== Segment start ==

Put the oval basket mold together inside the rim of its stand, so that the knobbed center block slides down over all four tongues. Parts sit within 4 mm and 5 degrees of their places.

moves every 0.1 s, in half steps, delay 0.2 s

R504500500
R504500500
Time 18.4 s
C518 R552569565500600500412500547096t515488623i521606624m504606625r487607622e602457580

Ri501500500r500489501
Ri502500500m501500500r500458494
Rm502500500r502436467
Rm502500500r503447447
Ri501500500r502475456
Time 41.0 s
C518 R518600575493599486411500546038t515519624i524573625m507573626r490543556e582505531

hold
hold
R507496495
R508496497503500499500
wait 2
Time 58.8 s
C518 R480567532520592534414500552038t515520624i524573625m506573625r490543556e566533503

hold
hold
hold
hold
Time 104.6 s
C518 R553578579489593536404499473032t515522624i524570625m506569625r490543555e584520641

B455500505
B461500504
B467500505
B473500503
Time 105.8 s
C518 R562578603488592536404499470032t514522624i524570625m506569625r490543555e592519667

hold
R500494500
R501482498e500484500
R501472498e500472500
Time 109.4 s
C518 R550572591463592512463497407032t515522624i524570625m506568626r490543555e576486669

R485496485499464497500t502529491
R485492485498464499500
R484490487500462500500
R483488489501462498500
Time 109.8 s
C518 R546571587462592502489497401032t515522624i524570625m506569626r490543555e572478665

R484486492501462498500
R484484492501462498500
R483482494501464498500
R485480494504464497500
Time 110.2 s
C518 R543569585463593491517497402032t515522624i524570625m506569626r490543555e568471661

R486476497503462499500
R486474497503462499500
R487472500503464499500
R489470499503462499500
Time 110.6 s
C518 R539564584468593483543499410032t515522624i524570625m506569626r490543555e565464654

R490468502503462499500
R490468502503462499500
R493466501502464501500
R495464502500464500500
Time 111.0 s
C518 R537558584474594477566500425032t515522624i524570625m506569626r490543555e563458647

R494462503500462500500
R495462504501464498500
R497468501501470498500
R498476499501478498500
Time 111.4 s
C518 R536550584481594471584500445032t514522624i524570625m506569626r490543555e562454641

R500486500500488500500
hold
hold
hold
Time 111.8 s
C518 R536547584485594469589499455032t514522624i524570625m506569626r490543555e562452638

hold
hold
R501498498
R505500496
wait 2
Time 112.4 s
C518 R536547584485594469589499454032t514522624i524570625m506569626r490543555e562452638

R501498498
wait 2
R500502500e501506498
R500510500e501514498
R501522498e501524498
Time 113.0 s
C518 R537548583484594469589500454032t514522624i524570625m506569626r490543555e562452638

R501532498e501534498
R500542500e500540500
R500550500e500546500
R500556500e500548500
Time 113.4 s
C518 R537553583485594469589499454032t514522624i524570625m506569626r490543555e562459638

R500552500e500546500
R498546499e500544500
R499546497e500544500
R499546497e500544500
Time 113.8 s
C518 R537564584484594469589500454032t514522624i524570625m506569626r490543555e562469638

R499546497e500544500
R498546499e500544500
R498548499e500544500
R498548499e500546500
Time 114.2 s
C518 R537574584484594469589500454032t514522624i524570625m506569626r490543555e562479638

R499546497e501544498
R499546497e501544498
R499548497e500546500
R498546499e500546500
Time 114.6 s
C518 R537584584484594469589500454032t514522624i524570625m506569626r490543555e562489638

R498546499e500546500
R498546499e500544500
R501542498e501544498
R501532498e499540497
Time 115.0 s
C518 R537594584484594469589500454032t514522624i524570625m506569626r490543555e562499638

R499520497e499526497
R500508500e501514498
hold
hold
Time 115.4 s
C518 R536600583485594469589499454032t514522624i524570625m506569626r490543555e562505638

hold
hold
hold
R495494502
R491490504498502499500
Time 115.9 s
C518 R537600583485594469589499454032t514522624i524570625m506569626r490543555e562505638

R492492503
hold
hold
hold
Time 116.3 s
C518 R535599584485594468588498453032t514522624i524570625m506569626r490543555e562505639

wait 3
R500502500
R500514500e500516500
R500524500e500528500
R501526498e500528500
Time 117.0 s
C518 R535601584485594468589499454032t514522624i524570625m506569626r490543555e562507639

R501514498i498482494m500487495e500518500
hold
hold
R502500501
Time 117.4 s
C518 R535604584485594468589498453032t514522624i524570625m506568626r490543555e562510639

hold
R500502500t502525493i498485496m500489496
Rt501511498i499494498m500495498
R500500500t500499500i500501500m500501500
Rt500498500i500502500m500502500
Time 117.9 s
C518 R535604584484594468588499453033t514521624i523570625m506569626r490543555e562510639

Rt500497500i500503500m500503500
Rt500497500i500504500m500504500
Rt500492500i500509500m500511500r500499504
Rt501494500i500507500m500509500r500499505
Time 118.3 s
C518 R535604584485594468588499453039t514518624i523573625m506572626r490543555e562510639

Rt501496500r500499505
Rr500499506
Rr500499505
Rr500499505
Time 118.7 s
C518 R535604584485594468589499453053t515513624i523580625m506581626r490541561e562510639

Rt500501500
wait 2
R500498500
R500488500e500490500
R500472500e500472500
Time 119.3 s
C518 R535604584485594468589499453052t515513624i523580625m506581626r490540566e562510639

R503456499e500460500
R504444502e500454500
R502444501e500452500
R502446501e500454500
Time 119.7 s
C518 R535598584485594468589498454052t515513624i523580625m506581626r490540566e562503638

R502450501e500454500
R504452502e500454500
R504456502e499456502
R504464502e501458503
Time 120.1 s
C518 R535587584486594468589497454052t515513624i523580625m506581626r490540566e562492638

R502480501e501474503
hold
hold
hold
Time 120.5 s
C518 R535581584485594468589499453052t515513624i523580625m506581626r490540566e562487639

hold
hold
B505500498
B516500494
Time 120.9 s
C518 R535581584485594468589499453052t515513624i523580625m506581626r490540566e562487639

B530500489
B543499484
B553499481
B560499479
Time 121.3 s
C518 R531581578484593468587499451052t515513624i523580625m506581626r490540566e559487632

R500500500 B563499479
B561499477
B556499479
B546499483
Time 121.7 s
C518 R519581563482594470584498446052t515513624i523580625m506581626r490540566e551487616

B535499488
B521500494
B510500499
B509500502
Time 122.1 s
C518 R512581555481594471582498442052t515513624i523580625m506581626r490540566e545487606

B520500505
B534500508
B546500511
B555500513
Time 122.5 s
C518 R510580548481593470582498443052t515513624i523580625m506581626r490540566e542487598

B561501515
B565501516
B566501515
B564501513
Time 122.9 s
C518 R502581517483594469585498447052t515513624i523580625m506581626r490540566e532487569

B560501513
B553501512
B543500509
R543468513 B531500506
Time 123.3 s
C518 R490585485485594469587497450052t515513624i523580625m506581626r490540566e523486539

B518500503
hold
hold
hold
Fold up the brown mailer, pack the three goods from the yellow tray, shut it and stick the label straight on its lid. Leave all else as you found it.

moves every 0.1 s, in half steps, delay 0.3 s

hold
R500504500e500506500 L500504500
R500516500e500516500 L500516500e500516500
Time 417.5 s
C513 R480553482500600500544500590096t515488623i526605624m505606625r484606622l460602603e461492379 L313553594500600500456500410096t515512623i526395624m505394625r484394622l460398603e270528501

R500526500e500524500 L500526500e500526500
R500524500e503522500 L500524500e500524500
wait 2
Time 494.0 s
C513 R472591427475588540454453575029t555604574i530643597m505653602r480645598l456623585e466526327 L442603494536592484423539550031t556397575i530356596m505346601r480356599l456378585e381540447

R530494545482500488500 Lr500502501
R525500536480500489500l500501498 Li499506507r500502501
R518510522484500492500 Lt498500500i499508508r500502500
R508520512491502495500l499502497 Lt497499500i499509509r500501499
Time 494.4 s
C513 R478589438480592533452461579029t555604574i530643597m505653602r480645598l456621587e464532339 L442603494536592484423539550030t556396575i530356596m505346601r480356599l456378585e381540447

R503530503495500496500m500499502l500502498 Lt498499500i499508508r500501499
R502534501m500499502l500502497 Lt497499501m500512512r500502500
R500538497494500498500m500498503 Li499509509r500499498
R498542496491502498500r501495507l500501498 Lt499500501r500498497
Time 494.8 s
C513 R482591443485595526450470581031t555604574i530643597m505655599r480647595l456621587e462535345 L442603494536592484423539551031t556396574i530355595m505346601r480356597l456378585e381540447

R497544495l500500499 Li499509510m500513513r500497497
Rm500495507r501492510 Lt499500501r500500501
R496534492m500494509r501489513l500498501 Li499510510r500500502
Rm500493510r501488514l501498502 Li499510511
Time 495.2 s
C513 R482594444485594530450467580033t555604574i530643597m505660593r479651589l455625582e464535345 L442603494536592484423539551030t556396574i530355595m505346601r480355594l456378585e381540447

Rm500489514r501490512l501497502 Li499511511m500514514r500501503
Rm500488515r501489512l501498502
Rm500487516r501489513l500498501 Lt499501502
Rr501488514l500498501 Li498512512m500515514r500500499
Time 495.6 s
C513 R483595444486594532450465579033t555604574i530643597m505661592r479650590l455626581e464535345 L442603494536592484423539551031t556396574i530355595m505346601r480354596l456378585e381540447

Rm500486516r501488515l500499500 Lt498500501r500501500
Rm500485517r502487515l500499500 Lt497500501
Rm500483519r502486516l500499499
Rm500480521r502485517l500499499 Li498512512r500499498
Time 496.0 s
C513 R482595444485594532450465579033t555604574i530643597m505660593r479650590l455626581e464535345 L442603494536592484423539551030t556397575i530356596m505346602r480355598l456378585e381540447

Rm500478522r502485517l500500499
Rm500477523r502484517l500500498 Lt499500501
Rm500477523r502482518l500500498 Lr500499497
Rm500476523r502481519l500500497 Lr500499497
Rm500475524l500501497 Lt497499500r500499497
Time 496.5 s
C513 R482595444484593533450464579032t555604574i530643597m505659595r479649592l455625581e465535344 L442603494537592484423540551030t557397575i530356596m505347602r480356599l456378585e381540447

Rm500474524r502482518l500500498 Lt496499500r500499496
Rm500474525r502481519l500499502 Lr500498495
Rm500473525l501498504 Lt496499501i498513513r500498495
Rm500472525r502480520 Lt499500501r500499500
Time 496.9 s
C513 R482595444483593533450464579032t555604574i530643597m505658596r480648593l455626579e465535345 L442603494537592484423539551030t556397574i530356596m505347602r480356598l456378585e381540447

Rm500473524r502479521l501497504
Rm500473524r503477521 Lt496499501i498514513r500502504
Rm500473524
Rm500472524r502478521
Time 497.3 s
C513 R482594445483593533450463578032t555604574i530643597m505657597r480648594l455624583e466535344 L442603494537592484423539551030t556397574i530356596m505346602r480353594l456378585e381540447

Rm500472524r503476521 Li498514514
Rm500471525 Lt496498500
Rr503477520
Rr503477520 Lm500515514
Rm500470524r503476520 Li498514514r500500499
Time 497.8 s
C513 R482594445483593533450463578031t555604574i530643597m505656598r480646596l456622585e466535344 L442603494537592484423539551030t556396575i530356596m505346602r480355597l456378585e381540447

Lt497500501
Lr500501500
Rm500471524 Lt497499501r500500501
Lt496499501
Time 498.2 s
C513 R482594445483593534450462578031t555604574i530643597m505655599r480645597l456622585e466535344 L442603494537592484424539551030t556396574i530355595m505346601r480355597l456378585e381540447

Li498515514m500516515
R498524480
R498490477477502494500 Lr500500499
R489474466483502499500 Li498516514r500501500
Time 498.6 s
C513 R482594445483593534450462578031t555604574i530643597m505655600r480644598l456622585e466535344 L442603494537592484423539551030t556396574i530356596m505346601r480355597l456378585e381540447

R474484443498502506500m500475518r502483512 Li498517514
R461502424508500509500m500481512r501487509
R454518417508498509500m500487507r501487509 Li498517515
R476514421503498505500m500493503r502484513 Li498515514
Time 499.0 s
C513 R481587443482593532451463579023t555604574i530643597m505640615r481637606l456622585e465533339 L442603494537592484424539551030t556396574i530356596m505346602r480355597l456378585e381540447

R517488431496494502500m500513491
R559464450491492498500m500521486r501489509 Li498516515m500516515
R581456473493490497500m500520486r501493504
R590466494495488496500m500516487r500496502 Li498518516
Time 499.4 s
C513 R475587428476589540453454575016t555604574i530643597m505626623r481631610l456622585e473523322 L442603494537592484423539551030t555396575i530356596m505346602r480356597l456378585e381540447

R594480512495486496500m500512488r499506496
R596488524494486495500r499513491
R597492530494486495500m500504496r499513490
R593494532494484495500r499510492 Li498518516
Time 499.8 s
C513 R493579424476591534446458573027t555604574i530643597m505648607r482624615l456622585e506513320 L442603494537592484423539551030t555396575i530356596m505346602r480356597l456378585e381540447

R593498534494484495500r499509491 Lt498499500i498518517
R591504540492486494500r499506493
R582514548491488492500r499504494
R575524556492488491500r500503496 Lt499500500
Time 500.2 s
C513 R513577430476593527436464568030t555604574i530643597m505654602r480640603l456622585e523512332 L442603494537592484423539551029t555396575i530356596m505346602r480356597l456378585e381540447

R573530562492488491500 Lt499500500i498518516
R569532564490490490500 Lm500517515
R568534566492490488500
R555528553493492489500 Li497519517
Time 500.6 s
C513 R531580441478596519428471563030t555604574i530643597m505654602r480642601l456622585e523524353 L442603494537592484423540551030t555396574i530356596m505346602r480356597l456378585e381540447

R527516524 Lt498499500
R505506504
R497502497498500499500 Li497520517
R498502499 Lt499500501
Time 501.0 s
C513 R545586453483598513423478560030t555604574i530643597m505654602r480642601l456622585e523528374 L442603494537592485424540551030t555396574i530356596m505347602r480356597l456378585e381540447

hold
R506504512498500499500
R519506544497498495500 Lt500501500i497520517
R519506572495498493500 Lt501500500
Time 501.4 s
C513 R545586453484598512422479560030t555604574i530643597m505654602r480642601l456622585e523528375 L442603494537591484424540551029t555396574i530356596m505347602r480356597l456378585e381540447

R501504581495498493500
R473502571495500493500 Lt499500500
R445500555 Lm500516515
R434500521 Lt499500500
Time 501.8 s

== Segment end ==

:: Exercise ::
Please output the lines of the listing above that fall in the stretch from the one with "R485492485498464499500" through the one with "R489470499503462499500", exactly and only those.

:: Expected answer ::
R485492485498464499500
R484490487500462500500
R483488489501462498500
Time 109.8 s
C518 R546571587462592502489497401032t515522624i524570625m506569626r490543555e572478665

R484486492501462498500
R484484492501462498500
R483482494501464498500
R485480494504464497500
Time 110.2 s
C518 R543569585463593491517497402032t515522624i524570625m506569626r490543555e568471661

R486476497503462499500
R486474497503462499500
R487472500503464499500
R489470499503462499500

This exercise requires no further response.